Startup Innings

Memorandum of Association of a company is the constitution of the company, which refers business activities of the company, Capital, State of incorporation, liabilities of the members etc…Alteration in MOA can be affected by passing a special resolution. the meeting of the Shareholders of the company. In this process a special care should be taken during the procedure.

Alteration Requiring MOA amendment

Altering Name in MOA

Alteration of Memorandum can be affected by passing a special resolution by the company. Alteration is required when you change the name of the company like Private limited Company or Public Limited Company, in this case no approval of central government is required. In other cases central government consent is needed.

Registered office Change (State to State)

For the Shifting of the registered office from one state to another state changes in Memorandum of Association is required by the company. However, there are some reasons that include in change in registered office to other state:

  • The operations done in the current location should be developed.
  • The existing objectives have to be managed.
  • Business enterprise partially or wholly to be sold.
  • The business can be merged with other business.
  • The business should be conducted more professionally and even more economically.
By the Shareholders of the Company a special resolution has to be approved if the registered office is shifted from one state to another state.
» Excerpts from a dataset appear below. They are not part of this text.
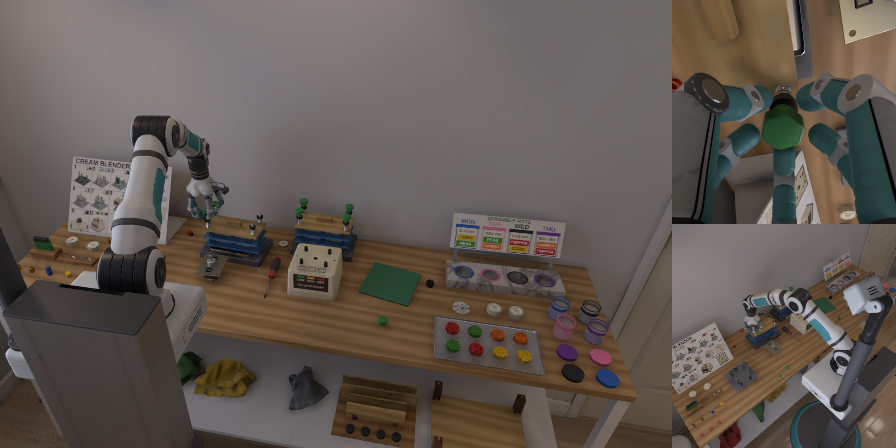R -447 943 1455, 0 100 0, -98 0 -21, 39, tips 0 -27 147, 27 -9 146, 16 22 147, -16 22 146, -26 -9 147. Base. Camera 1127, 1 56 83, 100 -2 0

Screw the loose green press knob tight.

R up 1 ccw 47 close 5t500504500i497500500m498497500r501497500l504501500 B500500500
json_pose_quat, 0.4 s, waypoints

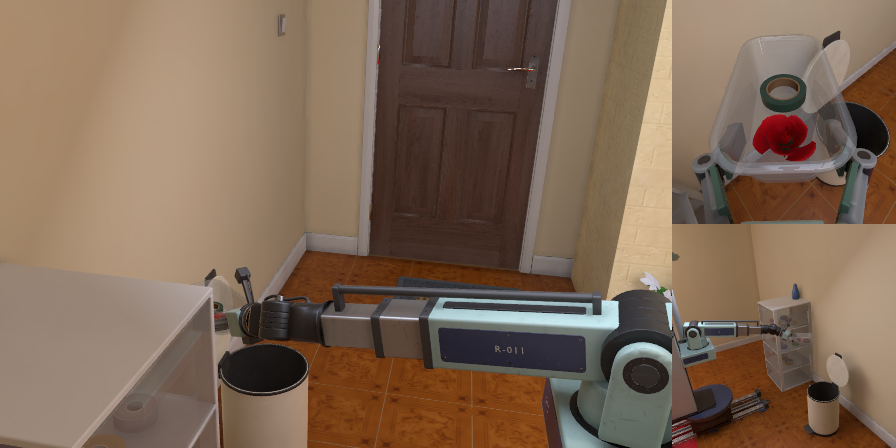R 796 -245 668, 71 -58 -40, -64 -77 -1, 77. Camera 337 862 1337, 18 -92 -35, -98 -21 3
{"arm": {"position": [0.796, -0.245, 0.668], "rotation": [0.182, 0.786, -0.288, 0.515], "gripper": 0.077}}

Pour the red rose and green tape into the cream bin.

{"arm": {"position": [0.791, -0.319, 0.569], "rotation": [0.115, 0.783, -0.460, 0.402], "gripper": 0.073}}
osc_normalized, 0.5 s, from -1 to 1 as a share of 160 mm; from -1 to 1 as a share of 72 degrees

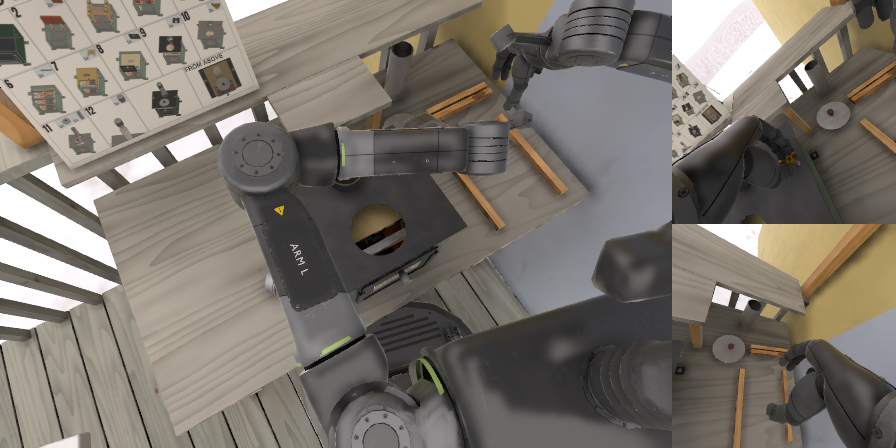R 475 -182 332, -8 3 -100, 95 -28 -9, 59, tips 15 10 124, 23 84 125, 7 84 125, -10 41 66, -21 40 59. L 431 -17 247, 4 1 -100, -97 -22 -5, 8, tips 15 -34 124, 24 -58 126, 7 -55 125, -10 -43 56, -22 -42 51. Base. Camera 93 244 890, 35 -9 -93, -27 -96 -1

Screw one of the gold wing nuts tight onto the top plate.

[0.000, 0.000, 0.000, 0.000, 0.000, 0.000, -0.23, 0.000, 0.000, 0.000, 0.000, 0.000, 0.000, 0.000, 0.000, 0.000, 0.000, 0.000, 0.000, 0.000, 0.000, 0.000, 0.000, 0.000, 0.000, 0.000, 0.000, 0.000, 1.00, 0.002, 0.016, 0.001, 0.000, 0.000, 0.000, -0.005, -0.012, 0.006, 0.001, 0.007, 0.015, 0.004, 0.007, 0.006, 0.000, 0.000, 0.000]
If the registered office is shifted the change in Memorandum must be filed to the registrar of the state informed by the company that is moving and also the registrar of the state where there is shifting. After getting the approval from the registrar of Companies, changes should be done in MOA of the company so that the present location of the registered office can be located.
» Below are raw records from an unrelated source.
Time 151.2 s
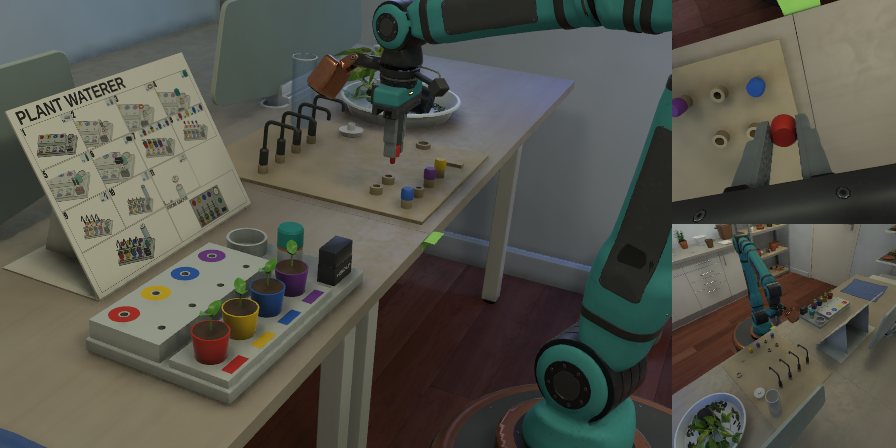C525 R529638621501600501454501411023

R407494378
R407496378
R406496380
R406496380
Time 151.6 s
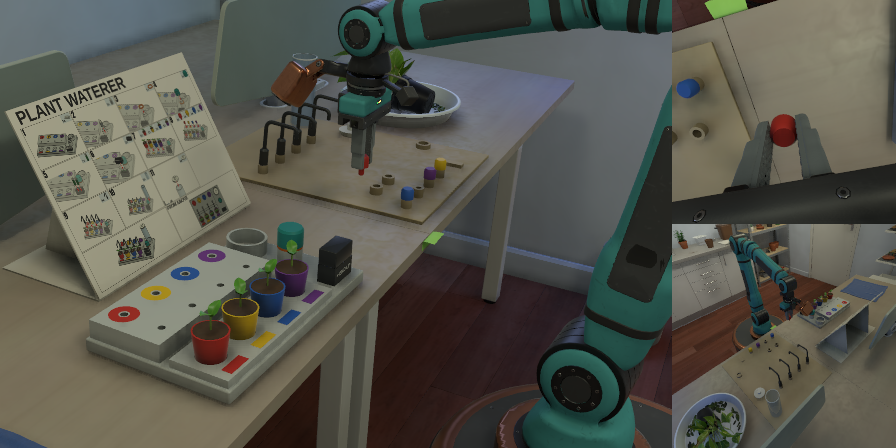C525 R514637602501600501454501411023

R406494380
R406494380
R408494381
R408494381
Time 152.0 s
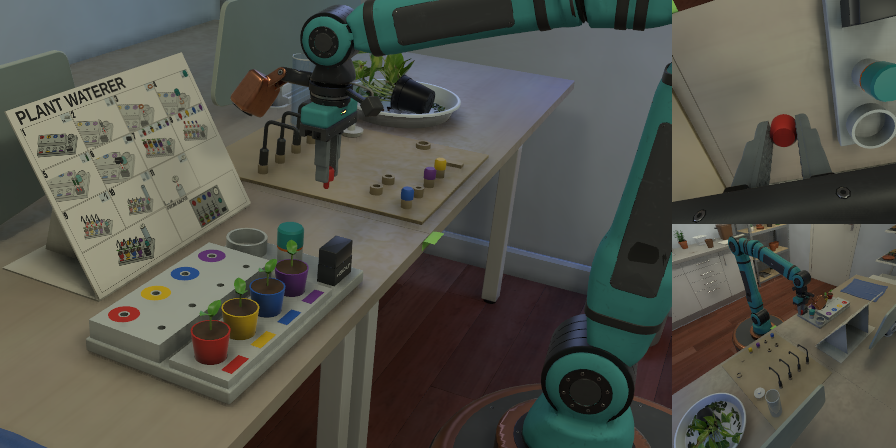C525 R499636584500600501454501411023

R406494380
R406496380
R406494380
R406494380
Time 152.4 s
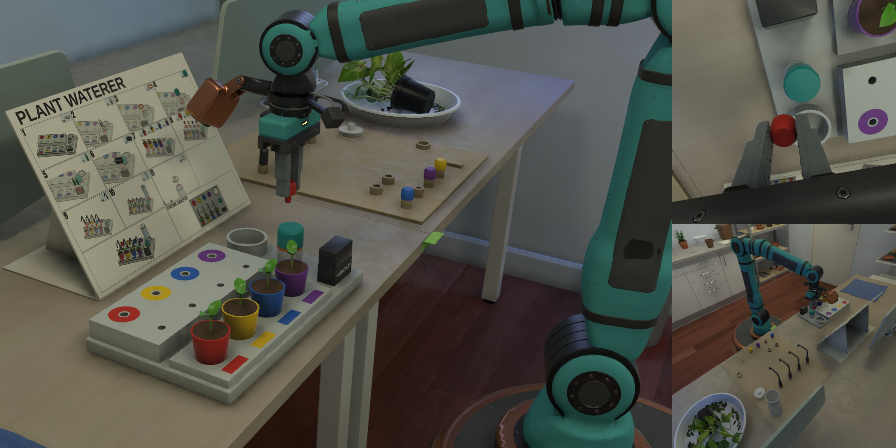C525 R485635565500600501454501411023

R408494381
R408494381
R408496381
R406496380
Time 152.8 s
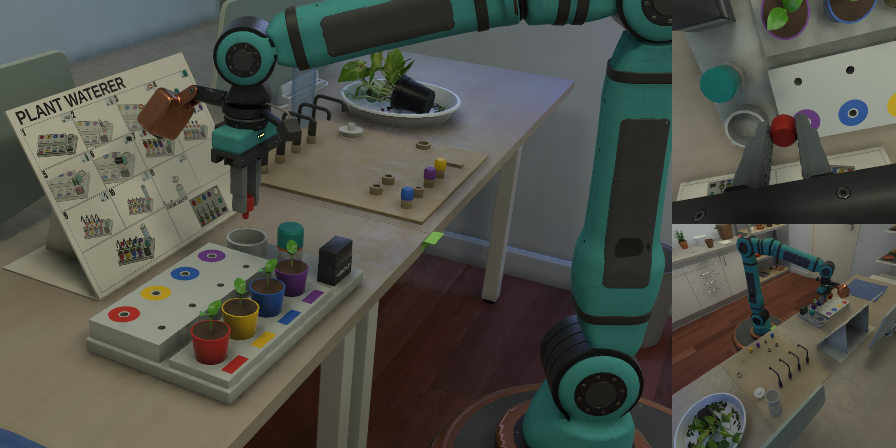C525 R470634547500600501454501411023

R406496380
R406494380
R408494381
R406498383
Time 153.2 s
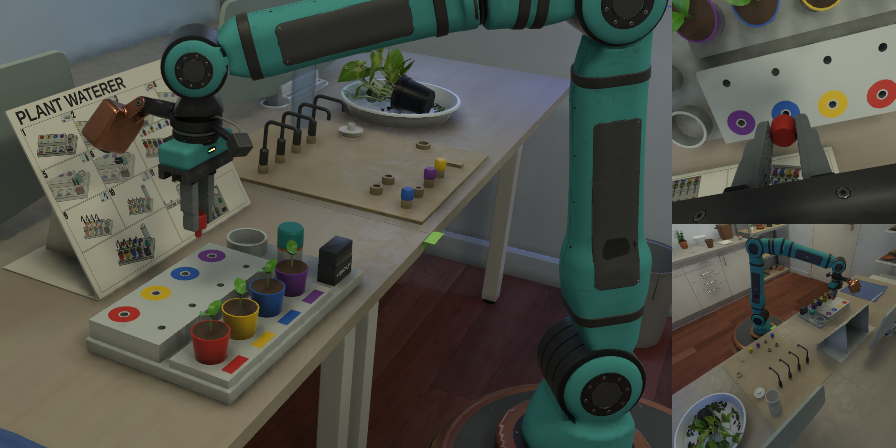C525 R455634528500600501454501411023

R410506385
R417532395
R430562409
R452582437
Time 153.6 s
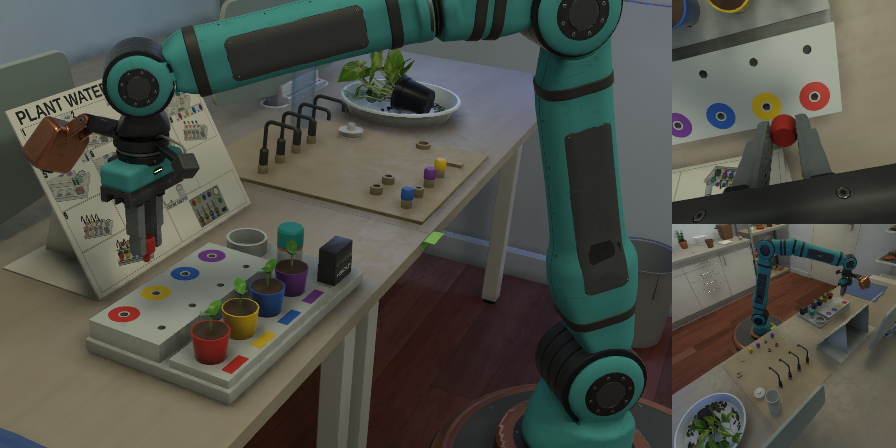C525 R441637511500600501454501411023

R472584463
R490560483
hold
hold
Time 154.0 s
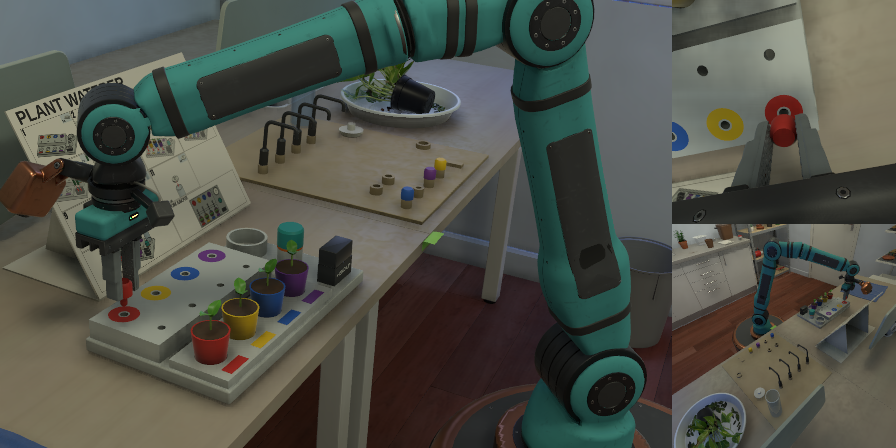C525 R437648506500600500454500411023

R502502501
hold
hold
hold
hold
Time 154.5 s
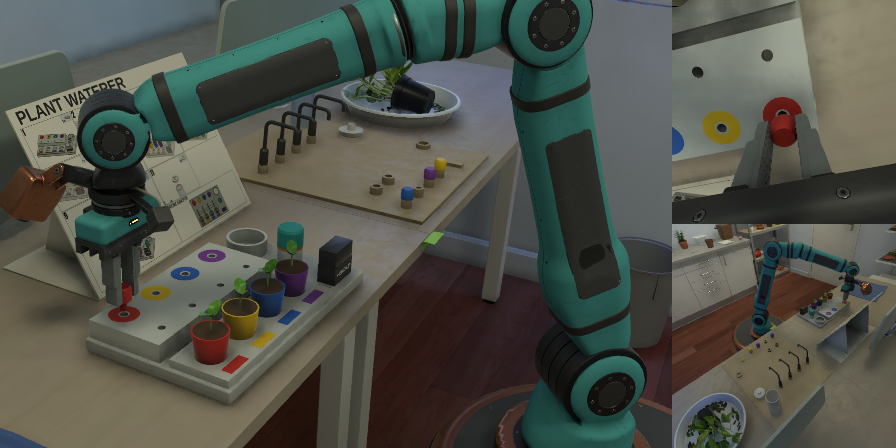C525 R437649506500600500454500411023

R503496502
Alteration of Objects Clause

In Object Clause, the company doesn’t permit to do business activity which is not mentioned in the object clause. Changes in the object clause can be easily made in case of private limited Company without any inconvenience. If same process is done for a public company then special resolution should be passed and also published in newspapers where the registered office of the company is located.

Alteration of the Liability Cause

To make the changes in the liability a special resolution is passed .MOA should state that the company is limited by shares or by guarantee. and also, the liability of the members is limited or not. Within the 30days of change made a resolution must be filled with the registrar.

Alteration of Capital Clause

Alteration of Capital Clause can be discussed in the general meeting. Changes may require for a subdivision of the shares or consolidation of shares. Other reason for alteration is conversion of stock, and within 30days the alteration of the registrar can be filled.

Alteration of Authorized Capital

The checking of the Authorized Capital of the company must be there for issuing its shares. If the share capital exceeds the amount of Authorized capital then the company can’t issue the shares. Hence the authorized capital of the company must be increased and modification to the MOA should be made.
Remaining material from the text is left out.